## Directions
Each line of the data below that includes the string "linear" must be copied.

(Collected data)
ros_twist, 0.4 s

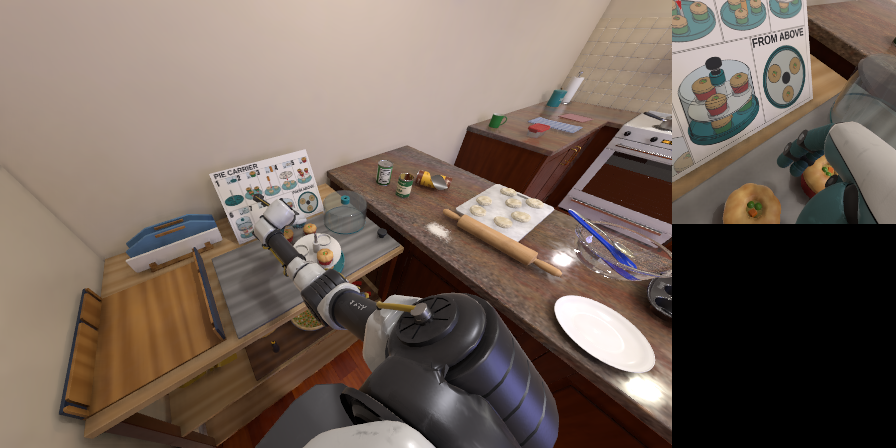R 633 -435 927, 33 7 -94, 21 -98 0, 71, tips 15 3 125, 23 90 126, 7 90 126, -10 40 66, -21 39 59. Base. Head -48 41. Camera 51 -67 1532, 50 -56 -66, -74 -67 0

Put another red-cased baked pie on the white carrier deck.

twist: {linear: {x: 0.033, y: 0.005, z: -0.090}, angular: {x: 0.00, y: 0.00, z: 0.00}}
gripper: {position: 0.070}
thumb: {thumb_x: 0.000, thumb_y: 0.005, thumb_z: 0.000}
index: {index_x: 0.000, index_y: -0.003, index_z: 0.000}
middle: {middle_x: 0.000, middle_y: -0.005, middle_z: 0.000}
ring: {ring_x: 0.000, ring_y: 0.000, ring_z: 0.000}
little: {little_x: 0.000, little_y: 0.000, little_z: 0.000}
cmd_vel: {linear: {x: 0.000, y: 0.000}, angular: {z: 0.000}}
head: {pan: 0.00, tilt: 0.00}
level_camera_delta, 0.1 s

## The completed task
twist: {linear: {x: 0.033, y: 0.005, z: -0.090}, angular: {x: 0.00, y: 0.00, z: 0.00}}
cmd_vel: {linear: {x: 0.000, y: 0.000}, angular: {z: 0.000}}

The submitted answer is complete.